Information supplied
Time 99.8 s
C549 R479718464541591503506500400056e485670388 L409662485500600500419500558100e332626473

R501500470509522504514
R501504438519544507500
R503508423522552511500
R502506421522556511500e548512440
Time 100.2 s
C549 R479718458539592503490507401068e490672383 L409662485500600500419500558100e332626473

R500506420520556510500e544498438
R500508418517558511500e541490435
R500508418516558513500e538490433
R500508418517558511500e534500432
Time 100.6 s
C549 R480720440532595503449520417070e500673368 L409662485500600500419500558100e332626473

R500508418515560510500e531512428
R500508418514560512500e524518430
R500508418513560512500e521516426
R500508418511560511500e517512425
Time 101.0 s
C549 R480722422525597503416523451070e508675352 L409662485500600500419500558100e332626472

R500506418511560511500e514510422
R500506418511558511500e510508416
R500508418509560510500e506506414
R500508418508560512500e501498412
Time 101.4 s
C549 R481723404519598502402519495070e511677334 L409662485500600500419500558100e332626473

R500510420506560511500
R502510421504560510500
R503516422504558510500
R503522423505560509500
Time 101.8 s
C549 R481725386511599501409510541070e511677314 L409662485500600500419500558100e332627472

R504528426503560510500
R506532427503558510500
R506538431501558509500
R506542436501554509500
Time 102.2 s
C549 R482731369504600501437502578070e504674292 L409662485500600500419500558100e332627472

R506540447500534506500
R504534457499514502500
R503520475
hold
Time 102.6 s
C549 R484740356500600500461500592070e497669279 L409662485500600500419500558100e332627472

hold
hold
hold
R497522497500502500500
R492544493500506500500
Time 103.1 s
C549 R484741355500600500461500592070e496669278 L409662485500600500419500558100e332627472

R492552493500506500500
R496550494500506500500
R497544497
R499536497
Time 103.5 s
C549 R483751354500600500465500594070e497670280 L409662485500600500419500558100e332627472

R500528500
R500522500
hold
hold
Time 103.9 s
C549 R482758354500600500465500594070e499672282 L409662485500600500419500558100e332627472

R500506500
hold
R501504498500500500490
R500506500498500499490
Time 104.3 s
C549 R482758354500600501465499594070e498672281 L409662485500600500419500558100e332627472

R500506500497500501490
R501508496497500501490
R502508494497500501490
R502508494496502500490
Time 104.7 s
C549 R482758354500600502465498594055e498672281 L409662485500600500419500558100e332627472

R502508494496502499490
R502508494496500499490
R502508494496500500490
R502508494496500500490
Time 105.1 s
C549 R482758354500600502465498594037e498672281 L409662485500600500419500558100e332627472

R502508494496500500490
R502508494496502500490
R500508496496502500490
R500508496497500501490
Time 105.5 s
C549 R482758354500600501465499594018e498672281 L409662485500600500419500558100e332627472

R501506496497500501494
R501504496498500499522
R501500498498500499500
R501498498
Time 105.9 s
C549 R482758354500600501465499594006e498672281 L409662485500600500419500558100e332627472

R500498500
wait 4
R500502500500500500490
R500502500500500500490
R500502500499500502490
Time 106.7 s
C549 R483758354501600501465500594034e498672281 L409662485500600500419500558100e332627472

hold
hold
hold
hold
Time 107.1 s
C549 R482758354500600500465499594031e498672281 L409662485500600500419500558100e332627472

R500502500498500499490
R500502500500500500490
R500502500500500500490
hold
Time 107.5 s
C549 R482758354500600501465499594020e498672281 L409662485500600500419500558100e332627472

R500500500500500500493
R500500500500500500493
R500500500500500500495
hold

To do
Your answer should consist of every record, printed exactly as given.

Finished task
Time 99.8 s
C549 R479718464541591503506500400056e485670388 L409662485500600500419500558100e332626473

R501500470509522504514
R501504438519544507500
R503508423522552511500
R502506421522556511500e548512440
Time 100.2 s
C549 R479718458539592503490507401068e490672383 L409662485500600500419500558100e332626473

R500506420520556510500e544498438
R500508418517558511500e541490435
R500508418516558513500e538490433
R500508418517558511500e534500432
Time 100.6 s
C549 R480720440532595503449520417070e500673368 L409662485500600500419500558100e332626473

R500508418515560510500e531512428
R500508418514560512500e524518430
R500508418513560512500e521516426
R500508418511560511500e517512425
Time 101.0 s
C549 R480722422525597503416523451070e508675352 L409662485500600500419500558100e332626472

R500506418511560511500e514510422
R500506418511558511500e510508416
R500508418509560510500e506506414
R500508418508560512500e501498412
Time 101.4 s
C549 R481723404519598502402519495070e511677334 L409662485500600500419500558100e332626473

R500510420506560511500
R502510421504560510500
R503516422504558510500
R503522423505560509500
Time 101.8 s
C549 R481725386511599501409510541070e511677314 L409662485500600500419500558100e332627472

R504528426503560510500
R506532427503558510500
R506538431501558509500
R506542436501554509500
Time 102.2 s
C549 R482731369504600501437502578070e504674292 L409662485500600500419500558100e332627472

R506540447500534506500
R504534457499514502500
R503520475
hold
Time 102.6 s
C549 R484740356500600500461500592070e497669279 L409662485500600500419500558100e332627472

hold
hold
hold
R497522497500502500500
R492544493500506500500
Time 103.1 s
C549 R484741355500600500461500592070e496669278 L409662485500600500419500558100e332627472

R492552493500506500500
R496550494500506500500
R497544497
R499536497
Time 103.5 s
C549 R483751354500600500465500594070e497670280 L409662485500600500419500558100e332627472

R500528500
R500522500
hold
hold
Time 103.9 s
C549 R482758354500600500465500594070e499672282 L409662485500600500419500558100e332627472

R500506500
hold
R501504498500500500490
R500506500498500499490
Time 104.3 s
C549 R482758354500600501465499594070e498672281 L409662485500600500419500558100e332627472

R500506500497500501490
R501508496497500501490
R502508494497500501490
R502508494496502500490
Time 104.7 s
C549 R482758354500600502465498594055e498672281 L409662485500600500419500558100e332627472

R502508494496502499490
R502508494496500499490
R502508494496500500490
R502508494496500500490
Time 105.1 s
C549 R482758354500600502465498594037e498672281 L409662485500600500419500558100e332627472

R502508494496500500490
R502508494496502500490
R500508496496502500490
R500508496497500501490
Time 105.5 s
C549 R482758354500600501465499594018e498672281 L409662485500600500419500558100e332627472

R501506496497500501494
R501504496498500499522
R501500498498500499500
R501498498
Time 105.9 s
C549 R482758354500600501465499594006e498672281 L409662485500600500419500558100e332627472

R500498500
wait 4
R500502500500500500490
R500502500500500500490
R500502500499500502490
Time 106.7 s
C549 R483758354501600501465500594034e498672281 L409662485500600500419500558100e332627472

hold
hold
hold
hold
Time 107.1 s
C549 R482758354500600500465499594031e498672281 L409662485500600500419500558100e332627472

R500502500498500499490
R500502500500500500490
R500502500500500500490
hold
Time 107.5 s
C549 R482758354500600501465499594020e498672281 L409662485500600500419500558100e332627472

R500500500500500500493
R500500500500500500493
R500500500500500500495
hold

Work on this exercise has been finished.